Would Baskin care to guarantee that they have since become less radicalized and would never again strike an Israeli or Jew?
MICHA’EL S. BLOCH
Kochav Yair
Each morning, looking out the window on a rainy cold day, I imagine the people of the Yarmouk camp going through their hell, especially the children. At the same time, I see those Palestinians who steal the millions of dollars they receive from the West without doing anything to save these people.
In their schools, Palestinians teach youngsters to hate the Jews, that the Jews are monkeys and thieves, and that the Jews stole their land. Death to the Jews.
Mr. Baskin, why do you think that accepting a few thousand suffering Yarmoukites here will be a step forward in making peace, and not a step backward toward increasing the danger to Jews who are being threatened continuously?
MICHAEL TAL
Jerusalem
Being there
US President Barack Obama was quoted as saying in his interview with New York Times columnist Thomas L. Friedman that “if anybody messes with Israel, America will be there.”

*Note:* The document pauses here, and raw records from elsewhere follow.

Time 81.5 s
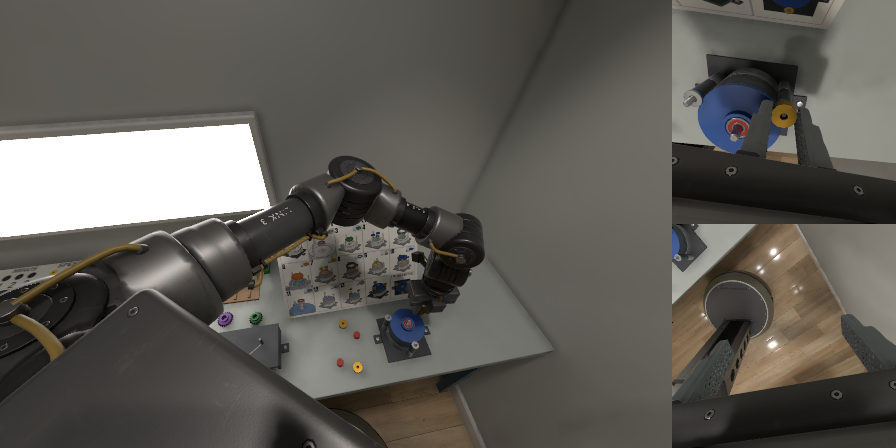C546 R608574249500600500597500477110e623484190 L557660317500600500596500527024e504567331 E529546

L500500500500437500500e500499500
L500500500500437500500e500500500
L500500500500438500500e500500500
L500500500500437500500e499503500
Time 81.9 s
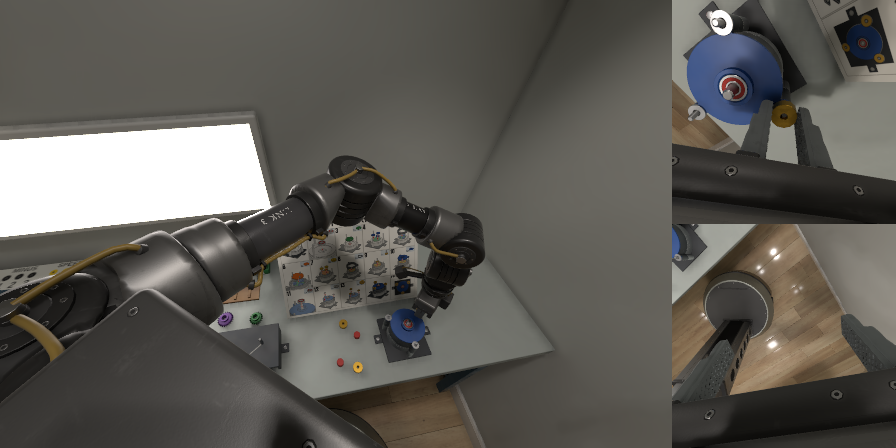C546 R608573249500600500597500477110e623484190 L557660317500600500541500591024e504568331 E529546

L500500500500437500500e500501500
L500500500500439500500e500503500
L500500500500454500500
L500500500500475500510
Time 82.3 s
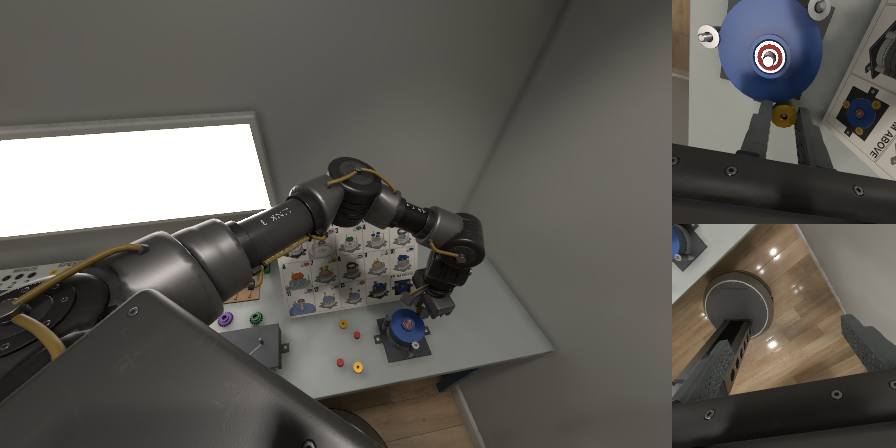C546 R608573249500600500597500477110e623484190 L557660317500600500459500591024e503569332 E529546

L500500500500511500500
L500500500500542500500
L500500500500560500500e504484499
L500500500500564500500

Was America “there” when Russian President Vladimir Putin annexed Crimea? Has America been there when Russia-sponsored gangs are occupying additional sovereign territories in eastern Ukraine, killing Ukrainian soldiers and civilians, and destroying that beautiful, peaceful country that naively believed Western promises? Did the liberal, pacifist West achieve diplomatic solutions with the Taliban, Saddam Hussein or North Korea? How can Israel rely on American guaranties? Obama’s America is “there” – with Iran, the Muslim Brotherhood and the Palestinians. Not with us.
PETER ROTBERG
Ramle
Learn from history
At about the time of the first Passover in 1230 BCE (see Timelines of Jewish History, 1993, by Judah Gribetz), the ancient Egyptians under Ramses were recycling building waste (see Egyptian temple exhibit at The Metropolitan Museum of Art).
Pharoah’s architects realized that dilapidated buildings were a useful source of stone.

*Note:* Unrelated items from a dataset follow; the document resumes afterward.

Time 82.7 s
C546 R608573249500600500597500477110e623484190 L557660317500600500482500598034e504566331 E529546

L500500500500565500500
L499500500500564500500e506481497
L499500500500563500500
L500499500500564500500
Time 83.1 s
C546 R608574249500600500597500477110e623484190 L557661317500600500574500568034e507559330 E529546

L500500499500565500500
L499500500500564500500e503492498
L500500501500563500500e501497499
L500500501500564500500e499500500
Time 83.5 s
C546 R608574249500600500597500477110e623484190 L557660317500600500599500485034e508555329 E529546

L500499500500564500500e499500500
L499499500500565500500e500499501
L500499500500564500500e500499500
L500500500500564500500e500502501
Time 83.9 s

The stone blocks were carefully dismantled and cleaned (possibly by our own ancestors), and then shipped from Amana to the western bank of the Nile to serve as the foundations of the temple at Hermolis Magna.
Perhaps it is time for modern, hi-tech Israelites (who mostly dump their building waste by roadsides, as well as in nature reserves and landfill sites) to learn from history and manage building waste in a more responsible and useful manner.
JACK SHEBSON
Efrat
The writer is an attorney and director of Eurotrade Recycling Limited of London and Jerusalem.
Priority is given to letters that are brief and topical, and which bear the writer’s name and place of residence, as well as the name and date of the Post item being referred to. They may also be edited and shortened.